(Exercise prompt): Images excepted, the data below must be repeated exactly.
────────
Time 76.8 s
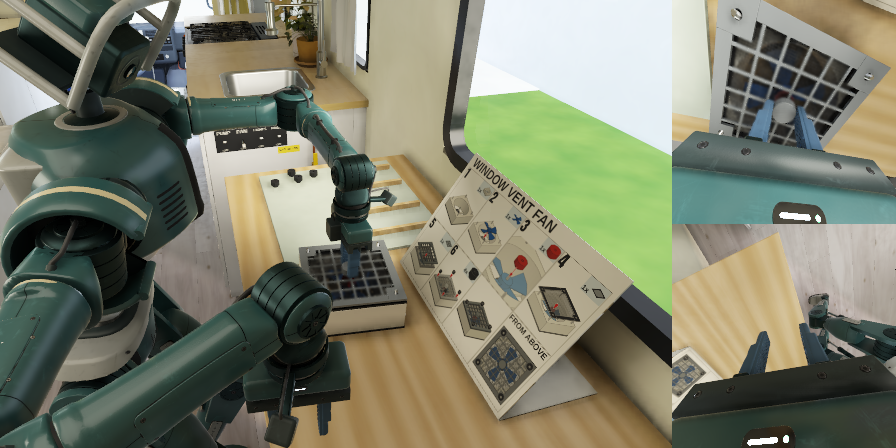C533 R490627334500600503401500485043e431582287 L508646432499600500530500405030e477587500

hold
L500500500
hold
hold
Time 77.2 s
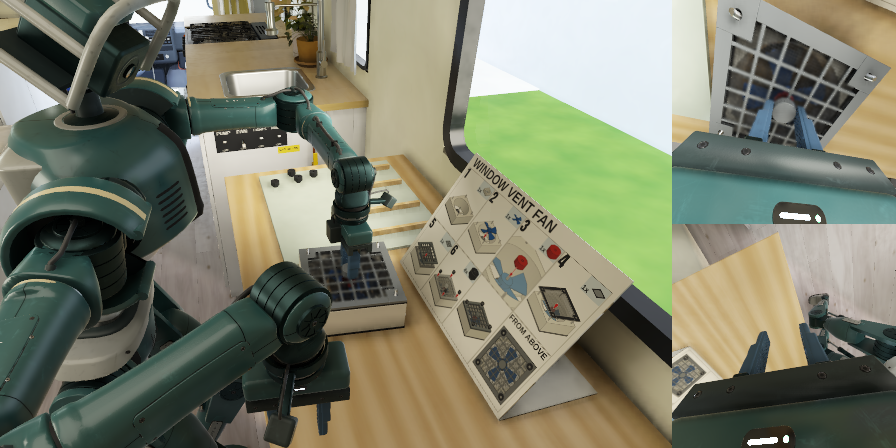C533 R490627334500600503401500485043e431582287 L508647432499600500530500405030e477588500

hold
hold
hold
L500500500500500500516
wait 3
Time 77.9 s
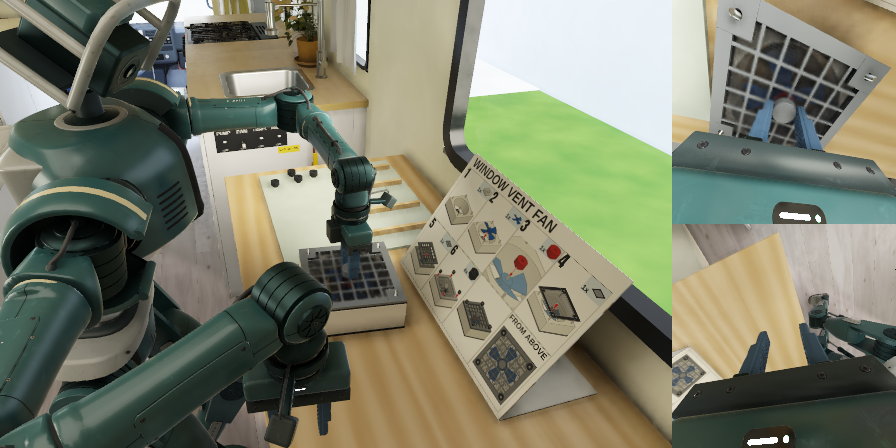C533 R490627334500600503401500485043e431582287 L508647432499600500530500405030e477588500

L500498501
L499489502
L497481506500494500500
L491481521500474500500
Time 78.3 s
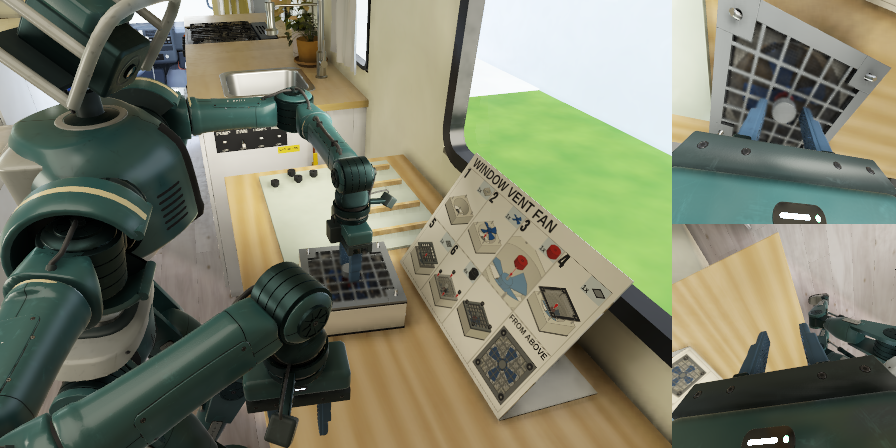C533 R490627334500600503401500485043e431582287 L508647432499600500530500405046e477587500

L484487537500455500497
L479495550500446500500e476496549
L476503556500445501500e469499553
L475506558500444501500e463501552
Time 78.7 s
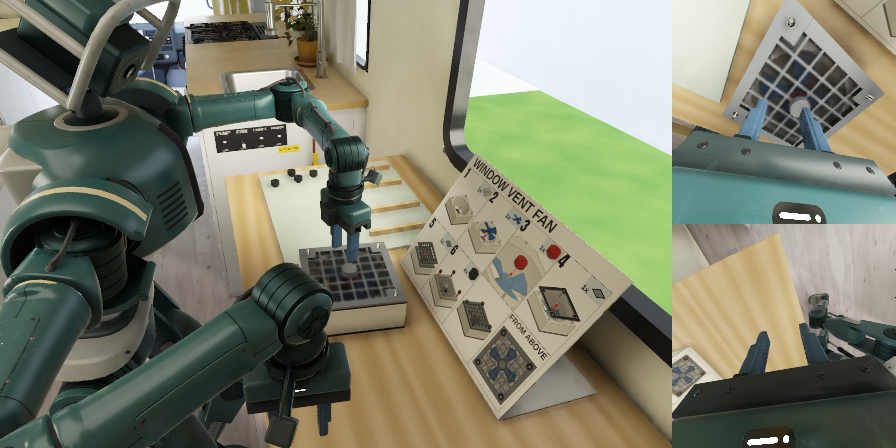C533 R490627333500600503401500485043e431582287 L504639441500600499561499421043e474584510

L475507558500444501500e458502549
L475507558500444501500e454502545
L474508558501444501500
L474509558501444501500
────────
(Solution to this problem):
Time 76.8 s
C533 R490627334500600503401500485043e431582287 L508646432499600500530500405030e477587500

hold
L500500500
hold
hold
Time 77.2 s
C533 R490627334500600503401500485043e431582287 L508647432499600500530500405030e477588500

hold
hold
hold
L500500500500500500516
wait 3
Time 77.9 s
C533 R490627334500600503401500485043e431582287 L508647432499600500530500405030e477588500

L500498501
L499489502
L497481506500494500500
L491481521500474500500
Time 78.3 s
C533 R490627334500600503401500485043e431582287 L508647432499600500530500405046e477587500

L484487537500455500497
L479495550500446500500e476496549
L476503556500445501500e469499553
L475506558500444501500e463501552
Time 78.7 s
C533 R490627333500600503401500485043e431582287 L504639441500600499561499421043e474584510

L475507558500444501500e458502549
L475507558500444501500e454502545
L474508558501444501500
L474509558501444501500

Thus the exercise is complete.